Neither of us have it backwards. First ticket is Lennart essentially saying "It's OK for systemd to run an application as root when a user specifies an username beginning with a digit because I (Lennart) think the user has made an error, a username shouldn't begin with a digit (his justification being what you're saying.) The second is saying "We shouldn't treat a username beginning with a digit as an error".

It's debatable it is a "Linux" standard to begin with. Only one of the two command line tools to add users actually enforces this supposed rule. Literally nothing else does. The kernel is agnostic. And the command line tools aren't Linux, they're GNU. So what we're looking for is evidence that (1) RMS or an officer blessed by RMS has declared this to be a standard and (2) No declaration since has placed POSIX compatibility ahead of legacy GNU functionality.

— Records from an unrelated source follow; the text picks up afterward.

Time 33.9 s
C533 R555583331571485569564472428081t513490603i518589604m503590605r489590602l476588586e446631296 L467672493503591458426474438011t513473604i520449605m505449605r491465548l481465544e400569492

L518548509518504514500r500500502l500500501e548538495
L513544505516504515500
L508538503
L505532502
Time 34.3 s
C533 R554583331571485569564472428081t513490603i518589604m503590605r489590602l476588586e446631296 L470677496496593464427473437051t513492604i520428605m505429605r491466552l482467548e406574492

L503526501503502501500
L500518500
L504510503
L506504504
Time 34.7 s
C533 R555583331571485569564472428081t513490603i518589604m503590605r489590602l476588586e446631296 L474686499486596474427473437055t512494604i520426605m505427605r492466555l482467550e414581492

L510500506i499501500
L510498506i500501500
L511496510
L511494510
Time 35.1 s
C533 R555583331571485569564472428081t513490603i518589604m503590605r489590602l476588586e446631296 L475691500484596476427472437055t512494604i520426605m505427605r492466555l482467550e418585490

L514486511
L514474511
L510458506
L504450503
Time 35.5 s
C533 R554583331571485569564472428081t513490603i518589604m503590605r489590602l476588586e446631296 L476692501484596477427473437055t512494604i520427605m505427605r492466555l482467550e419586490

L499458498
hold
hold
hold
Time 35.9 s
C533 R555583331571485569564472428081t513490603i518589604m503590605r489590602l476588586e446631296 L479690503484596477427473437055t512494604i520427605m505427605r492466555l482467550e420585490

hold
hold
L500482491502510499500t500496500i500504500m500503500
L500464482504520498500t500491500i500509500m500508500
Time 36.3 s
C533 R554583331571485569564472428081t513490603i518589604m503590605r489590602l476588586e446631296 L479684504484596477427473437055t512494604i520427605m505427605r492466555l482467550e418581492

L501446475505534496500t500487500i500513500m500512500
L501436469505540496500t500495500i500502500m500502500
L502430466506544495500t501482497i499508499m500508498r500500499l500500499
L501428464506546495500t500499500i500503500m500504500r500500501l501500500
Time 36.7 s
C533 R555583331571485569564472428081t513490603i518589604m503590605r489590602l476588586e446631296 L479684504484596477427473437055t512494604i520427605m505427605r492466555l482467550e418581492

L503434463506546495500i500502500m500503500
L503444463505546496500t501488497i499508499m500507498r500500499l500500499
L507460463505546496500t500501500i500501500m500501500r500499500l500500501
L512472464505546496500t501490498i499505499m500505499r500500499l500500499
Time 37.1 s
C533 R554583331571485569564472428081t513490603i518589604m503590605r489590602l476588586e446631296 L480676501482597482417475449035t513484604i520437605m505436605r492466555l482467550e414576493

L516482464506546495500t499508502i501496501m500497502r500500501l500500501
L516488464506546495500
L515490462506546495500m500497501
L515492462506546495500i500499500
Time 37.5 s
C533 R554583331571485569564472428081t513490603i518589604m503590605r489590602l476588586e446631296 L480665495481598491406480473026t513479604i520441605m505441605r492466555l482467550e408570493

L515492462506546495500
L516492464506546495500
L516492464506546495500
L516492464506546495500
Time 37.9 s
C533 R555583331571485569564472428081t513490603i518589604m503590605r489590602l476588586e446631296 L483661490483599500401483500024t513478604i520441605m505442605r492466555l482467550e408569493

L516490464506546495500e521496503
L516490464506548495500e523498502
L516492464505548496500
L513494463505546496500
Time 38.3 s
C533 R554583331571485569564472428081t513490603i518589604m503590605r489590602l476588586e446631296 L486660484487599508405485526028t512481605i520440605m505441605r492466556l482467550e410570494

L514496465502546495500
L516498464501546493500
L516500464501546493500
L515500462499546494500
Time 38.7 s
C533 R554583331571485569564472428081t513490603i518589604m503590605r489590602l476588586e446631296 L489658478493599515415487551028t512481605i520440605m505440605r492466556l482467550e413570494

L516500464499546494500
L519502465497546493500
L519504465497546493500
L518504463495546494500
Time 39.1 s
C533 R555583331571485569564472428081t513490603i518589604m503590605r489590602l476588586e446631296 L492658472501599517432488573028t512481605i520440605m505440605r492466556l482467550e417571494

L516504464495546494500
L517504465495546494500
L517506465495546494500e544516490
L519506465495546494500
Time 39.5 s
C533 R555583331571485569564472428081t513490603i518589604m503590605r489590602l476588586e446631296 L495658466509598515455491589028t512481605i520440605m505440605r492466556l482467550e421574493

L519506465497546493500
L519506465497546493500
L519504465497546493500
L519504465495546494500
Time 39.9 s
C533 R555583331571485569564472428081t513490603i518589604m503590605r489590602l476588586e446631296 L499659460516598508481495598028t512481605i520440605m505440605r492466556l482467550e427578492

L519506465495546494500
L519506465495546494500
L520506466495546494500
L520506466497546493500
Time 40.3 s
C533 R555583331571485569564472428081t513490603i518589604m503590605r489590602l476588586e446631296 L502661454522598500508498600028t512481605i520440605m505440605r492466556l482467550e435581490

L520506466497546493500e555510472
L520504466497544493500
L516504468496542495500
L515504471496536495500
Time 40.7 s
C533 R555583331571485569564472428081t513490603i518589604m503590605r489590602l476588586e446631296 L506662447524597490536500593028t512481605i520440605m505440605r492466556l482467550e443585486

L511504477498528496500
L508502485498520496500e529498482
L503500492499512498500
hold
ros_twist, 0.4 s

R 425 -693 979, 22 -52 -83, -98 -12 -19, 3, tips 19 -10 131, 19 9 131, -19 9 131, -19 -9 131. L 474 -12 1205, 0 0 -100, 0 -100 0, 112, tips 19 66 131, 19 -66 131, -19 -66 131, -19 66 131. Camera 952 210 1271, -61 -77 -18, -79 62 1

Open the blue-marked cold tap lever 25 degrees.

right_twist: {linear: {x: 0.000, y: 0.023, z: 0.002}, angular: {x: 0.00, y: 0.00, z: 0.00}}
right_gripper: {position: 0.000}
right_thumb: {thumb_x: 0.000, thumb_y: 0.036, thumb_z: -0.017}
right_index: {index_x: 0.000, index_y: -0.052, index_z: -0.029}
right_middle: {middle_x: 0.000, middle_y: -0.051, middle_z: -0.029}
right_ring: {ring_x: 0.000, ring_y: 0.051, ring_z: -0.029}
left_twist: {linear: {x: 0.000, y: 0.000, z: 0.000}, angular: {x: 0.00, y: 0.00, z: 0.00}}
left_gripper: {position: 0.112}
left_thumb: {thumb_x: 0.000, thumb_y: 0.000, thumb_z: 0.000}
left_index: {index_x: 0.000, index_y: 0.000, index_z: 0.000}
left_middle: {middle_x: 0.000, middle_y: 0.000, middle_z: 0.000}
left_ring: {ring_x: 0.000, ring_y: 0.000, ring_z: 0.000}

Both tickets are entirely reasonable and not one of them should have been closed without discussion. Actually, let me correct that, the first should have been closed with just a note along the lines of "Fuck me! You're right! Personally I think {Inserts personal beliefs about "Linux"'s username policy here} so I'll just have it output an error message and not start the daemon", not "Ha, user is an idiot! LOL ROLF APK!! EVERYONE knows usernames begin with letters LOL! Root privileges for everyone!"